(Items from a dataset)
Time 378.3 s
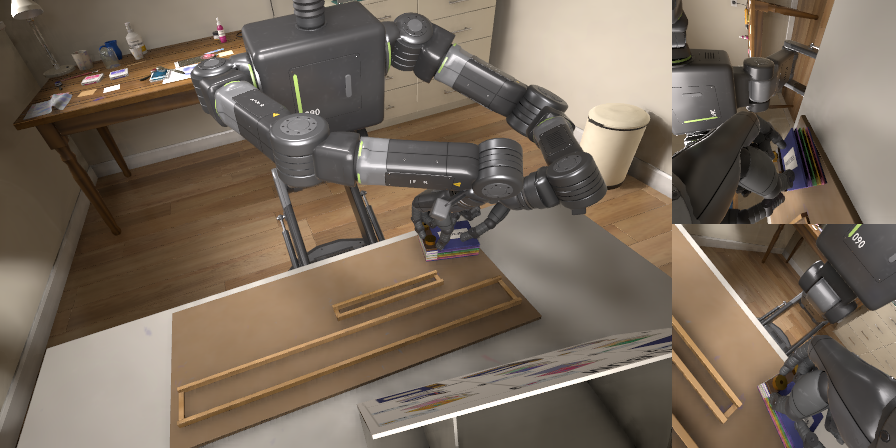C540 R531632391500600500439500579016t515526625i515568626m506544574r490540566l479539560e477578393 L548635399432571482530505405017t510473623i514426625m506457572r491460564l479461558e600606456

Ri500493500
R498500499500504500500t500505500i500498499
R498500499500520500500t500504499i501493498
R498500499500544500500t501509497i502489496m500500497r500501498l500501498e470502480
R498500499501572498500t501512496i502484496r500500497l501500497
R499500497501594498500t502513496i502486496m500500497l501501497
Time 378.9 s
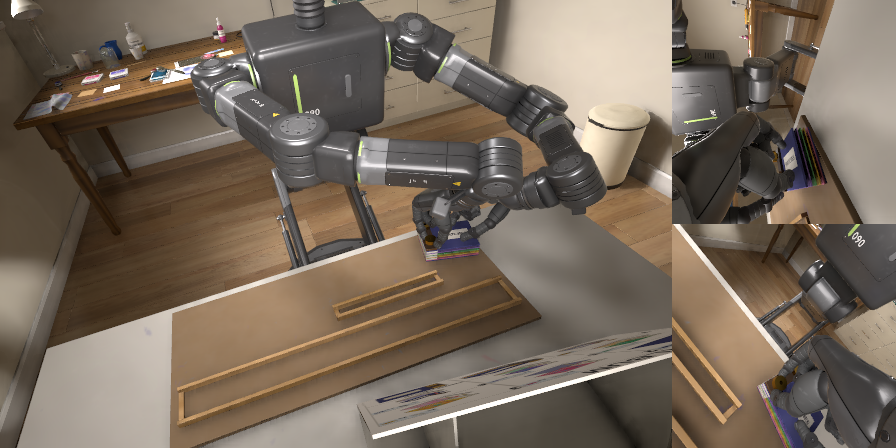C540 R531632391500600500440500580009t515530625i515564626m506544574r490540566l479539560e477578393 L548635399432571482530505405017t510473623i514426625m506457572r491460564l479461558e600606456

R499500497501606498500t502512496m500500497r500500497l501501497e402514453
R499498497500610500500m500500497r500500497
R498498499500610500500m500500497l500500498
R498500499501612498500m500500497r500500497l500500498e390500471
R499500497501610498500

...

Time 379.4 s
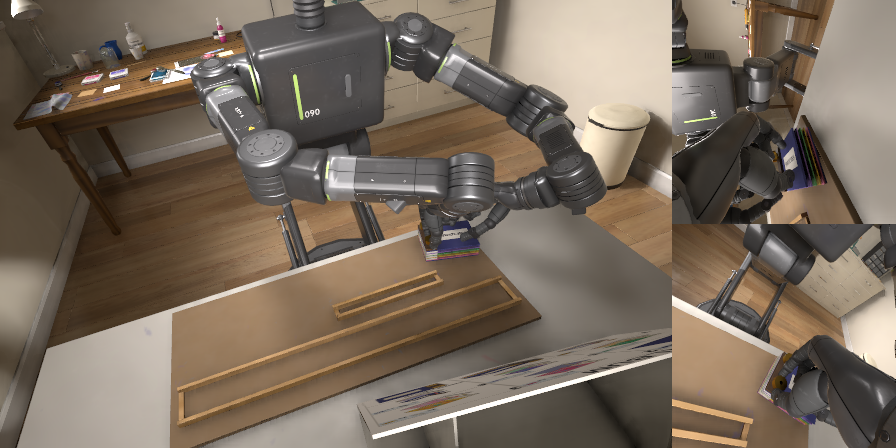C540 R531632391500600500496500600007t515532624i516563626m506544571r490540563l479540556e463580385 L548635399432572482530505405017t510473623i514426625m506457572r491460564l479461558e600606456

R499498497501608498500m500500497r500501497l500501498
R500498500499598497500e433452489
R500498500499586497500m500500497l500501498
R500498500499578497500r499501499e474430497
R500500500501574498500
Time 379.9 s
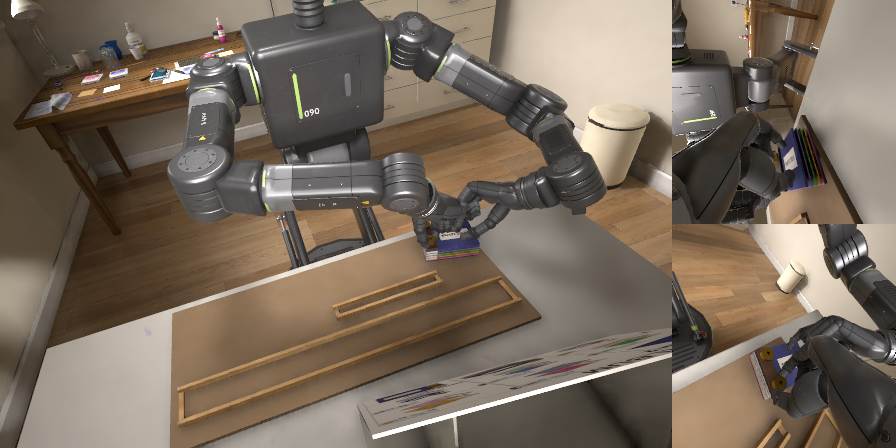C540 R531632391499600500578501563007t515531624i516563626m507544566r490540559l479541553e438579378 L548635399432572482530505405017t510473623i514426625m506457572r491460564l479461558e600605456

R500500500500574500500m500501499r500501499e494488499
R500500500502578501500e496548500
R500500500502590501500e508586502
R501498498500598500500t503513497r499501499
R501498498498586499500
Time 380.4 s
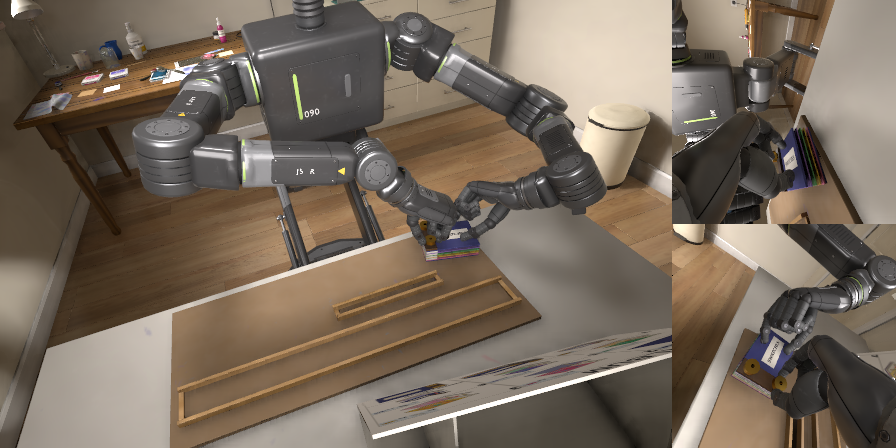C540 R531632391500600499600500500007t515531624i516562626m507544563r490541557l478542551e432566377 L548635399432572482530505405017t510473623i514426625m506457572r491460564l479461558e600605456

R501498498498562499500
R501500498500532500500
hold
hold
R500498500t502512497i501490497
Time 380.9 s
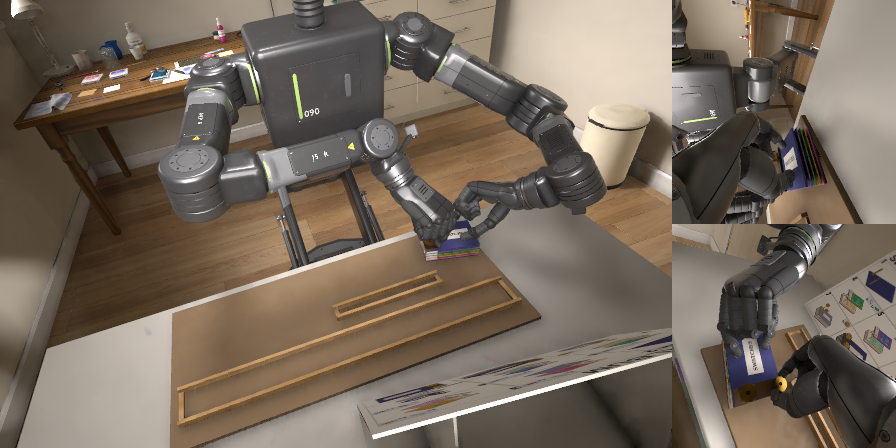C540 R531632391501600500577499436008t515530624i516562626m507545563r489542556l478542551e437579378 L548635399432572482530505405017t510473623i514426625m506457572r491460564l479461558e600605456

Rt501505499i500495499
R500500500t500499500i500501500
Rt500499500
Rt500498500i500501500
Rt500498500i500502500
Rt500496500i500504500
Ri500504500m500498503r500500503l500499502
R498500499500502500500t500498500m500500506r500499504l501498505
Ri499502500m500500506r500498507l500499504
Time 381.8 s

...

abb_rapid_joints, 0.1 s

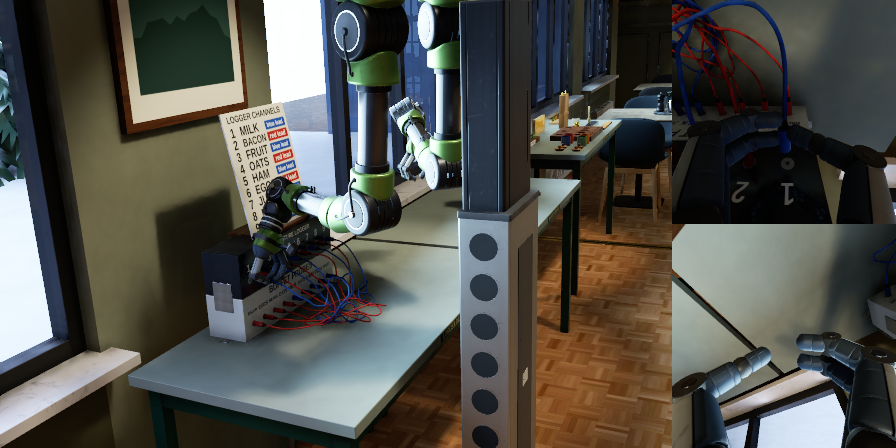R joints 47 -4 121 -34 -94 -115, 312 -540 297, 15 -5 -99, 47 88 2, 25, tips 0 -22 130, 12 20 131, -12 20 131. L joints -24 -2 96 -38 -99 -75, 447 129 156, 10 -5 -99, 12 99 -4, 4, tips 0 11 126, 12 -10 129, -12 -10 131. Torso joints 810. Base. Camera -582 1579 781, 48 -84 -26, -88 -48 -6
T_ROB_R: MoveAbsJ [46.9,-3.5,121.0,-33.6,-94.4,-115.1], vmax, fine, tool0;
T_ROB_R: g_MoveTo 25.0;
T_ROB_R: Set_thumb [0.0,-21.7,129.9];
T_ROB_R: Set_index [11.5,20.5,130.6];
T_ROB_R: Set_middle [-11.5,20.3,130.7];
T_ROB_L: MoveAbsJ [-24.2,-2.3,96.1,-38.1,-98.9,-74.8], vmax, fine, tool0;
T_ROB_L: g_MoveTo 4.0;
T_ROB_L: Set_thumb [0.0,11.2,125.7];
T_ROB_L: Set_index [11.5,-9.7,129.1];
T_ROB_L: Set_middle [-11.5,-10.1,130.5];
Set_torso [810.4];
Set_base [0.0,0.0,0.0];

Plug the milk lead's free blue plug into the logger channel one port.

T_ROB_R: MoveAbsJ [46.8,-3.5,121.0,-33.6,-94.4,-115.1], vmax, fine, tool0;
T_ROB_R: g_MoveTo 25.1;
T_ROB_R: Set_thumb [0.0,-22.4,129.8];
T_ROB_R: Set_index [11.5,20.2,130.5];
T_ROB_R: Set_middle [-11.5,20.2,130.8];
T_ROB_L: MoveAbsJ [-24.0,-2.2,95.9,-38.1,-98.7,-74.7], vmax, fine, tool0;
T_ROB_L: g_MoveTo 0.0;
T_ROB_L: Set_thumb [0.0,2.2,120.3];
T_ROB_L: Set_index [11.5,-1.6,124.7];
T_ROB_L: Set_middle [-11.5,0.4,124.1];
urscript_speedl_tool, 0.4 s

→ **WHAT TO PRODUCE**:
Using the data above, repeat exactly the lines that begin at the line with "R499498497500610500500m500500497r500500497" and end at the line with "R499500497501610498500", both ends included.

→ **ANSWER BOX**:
R499498497500610500500m500500497r500500497
R498498499500610500500m500500497l500500498
R498500499501612498500m500500497r500500497l500500498e390500471
R499500497501610498500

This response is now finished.